Cases that are not yet supported are kept out of the executable allowlists, so the test output distinguishes between the runnable surface and the broader official corpus.

Terminal window
just test

Results are printed to the terminal.

The numbers below are point-in-time snapshots from the pinned protocol-test models in this repository. They count official Smithy/Alloy httpRequestTests plus httpResponseTests.

Current snapshot:

  • alloy#simpleRestJson43/43 official cases (100%).
  • aws.protocols#restJson1268/272 official cases (98.53%).
  • smithy.protocols#rpcv2Cbor — early preview; conformance test integration is in progress.
  • alloy.proto#grpc — not covered by Smithy’s conformance suite; tested via end-to-end examples instead.

Two different numbers are useful when reading the test projects:

  • executable allowlist coverage: the cases the local conformance project is expected to run and pass
  • full official corpus coverage: the total number of official request/response cases present in the pinned models

For simpleRestJson, those numbers now line up because the full official corpus is executable.
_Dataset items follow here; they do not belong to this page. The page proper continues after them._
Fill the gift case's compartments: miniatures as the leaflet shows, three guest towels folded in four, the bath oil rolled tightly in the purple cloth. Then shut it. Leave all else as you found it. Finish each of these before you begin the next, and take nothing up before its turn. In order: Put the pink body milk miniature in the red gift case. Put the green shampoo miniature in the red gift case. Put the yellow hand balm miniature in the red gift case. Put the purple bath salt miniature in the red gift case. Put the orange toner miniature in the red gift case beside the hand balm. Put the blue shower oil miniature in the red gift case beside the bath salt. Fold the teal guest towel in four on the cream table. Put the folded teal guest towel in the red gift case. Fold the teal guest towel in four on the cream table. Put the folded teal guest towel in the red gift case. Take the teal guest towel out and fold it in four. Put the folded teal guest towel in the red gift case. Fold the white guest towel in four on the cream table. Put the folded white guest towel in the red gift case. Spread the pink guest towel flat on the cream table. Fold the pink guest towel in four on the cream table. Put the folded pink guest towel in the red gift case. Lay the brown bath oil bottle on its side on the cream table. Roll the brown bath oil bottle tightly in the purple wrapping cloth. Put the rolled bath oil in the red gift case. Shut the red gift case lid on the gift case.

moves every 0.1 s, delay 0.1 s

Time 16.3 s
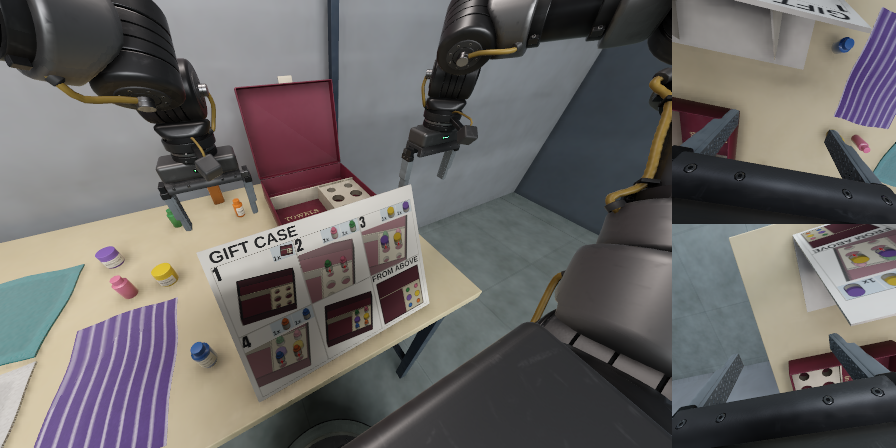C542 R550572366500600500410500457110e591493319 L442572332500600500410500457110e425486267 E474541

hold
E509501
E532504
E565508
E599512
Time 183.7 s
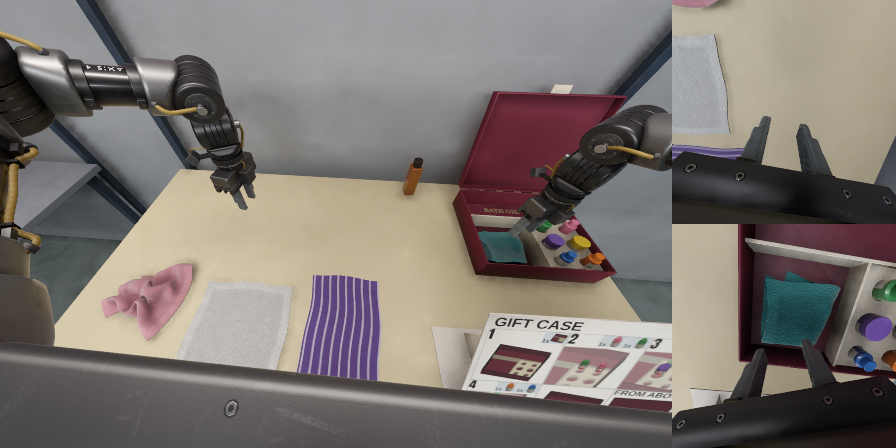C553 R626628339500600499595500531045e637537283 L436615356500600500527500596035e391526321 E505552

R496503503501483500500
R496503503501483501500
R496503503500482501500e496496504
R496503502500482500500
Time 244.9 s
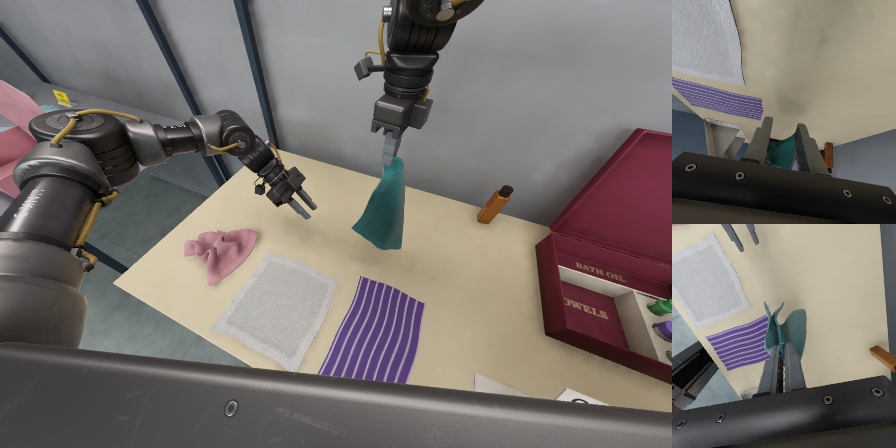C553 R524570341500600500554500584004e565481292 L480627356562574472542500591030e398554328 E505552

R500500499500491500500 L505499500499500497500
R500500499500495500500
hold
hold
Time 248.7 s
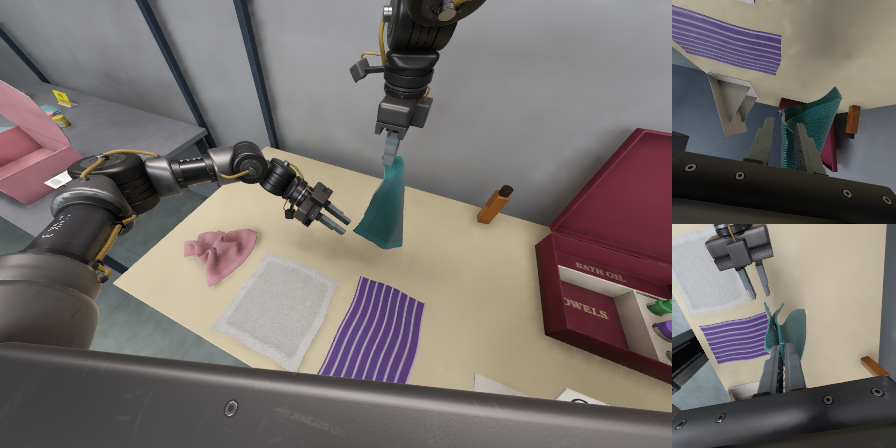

For restJson1, nearly all official cases are now executable as well; the remaining gap is the Glacier-specific fixture slice that is not yet projected into the conformance project.

Common reasons a case is skipped rather than failed:

  • Fixture projection not yet wired in — e.g. the remaining Glacier-specific restJson1 cases.
  • Feature not yet implemented — e.g. broader malformed-input handling or future protocol/runtime edge cases outside the current pinned corpus.
  • AWS service-specific fixtures — fixtures that depend on AWS-specific behavior outside the current generated-client slice.